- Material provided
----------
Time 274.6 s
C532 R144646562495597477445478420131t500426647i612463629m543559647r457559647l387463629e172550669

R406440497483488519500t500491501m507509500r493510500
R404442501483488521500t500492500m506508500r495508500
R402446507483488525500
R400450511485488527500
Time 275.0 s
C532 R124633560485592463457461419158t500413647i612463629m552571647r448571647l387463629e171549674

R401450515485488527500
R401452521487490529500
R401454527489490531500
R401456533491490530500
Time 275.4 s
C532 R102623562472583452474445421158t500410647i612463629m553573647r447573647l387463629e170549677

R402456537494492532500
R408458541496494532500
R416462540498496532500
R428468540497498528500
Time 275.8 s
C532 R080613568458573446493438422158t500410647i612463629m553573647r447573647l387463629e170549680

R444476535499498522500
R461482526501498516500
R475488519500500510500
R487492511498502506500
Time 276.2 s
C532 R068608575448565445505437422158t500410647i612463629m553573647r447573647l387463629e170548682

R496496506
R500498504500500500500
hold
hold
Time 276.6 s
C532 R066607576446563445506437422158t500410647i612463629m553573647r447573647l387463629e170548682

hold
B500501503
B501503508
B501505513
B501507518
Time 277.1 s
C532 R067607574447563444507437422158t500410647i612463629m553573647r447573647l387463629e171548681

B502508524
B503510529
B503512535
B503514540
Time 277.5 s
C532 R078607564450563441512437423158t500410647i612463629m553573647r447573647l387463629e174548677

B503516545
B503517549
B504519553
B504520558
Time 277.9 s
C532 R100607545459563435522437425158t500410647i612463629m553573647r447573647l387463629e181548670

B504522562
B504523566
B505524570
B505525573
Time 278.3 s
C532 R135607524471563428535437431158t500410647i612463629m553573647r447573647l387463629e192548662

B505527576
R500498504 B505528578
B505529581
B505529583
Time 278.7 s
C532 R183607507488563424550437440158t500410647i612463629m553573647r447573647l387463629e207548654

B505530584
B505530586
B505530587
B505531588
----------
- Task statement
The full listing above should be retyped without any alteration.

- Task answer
Time 274.6 s
C532 R144646562495597477445478420131t500426647i612463629m543559647r457559647l387463629e172550669

R406440497483488519500t500491501m507509500r493510500
R404442501483488521500t500492500m506508500r495508500
R402446507483488525500
R400450511485488527500
Time 275.0 s
C532 R124633560485592463457461419158t500413647i612463629m552571647r448571647l387463629e171549674

R401450515485488527500
R401452521487490529500
R401454527489490531500
R401456533491490530500
Time 275.4 s
C532 R102623562472583452474445421158t500410647i612463629m553573647r447573647l387463629e170549677

R402456537494492532500
R408458541496494532500
R416462540498496532500
R428468540497498528500
Time 275.8 s
C532 R080613568458573446493438422158t500410647i612463629m553573647r447573647l387463629e170549680

R444476535499498522500
R461482526501498516500
R475488519500500510500
R487492511498502506500
Time 276.2 s
C532 R068608575448565445505437422158t500410647i612463629m553573647r447573647l387463629e170548682

R496496506
R500498504500500500500
hold
hold
Time 276.6 s
C532 R066607576446563445506437422158t500410647i612463629m553573647r447573647l387463629e170548682

hold
B500501503
B501503508
B501505513
B501507518
Time 277.1 s
C532 R067607574447563444507437422158t500410647i612463629m553573647r447573647l387463629e171548681

B502508524
B503510529
B503512535
B503514540
Time 277.5 s
C532 R078607564450563441512437423158t500410647i612463629m553573647r447573647l387463629e174548677

B503516545
B503517549
B504519553
B504520558
Time 277.9 s
C532 R100607545459563435522437425158t500410647i612463629m553573647r447573647l387463629e181548670

B504522562
B504523566
B505524570
B505525573
Time 278.3 s
C532 R135607524471563428535437431158t500410647i612463629m553573647r447573647l387463629e192548662

B505527576
R500498504 B505528578
B505529581
B505529583
Time 278.7 s
C532 R183607507488563424550437440158t500410647i612463629m553573647r447573647l387463629e207548654

B505530584
B505530586
B505530587
B505531588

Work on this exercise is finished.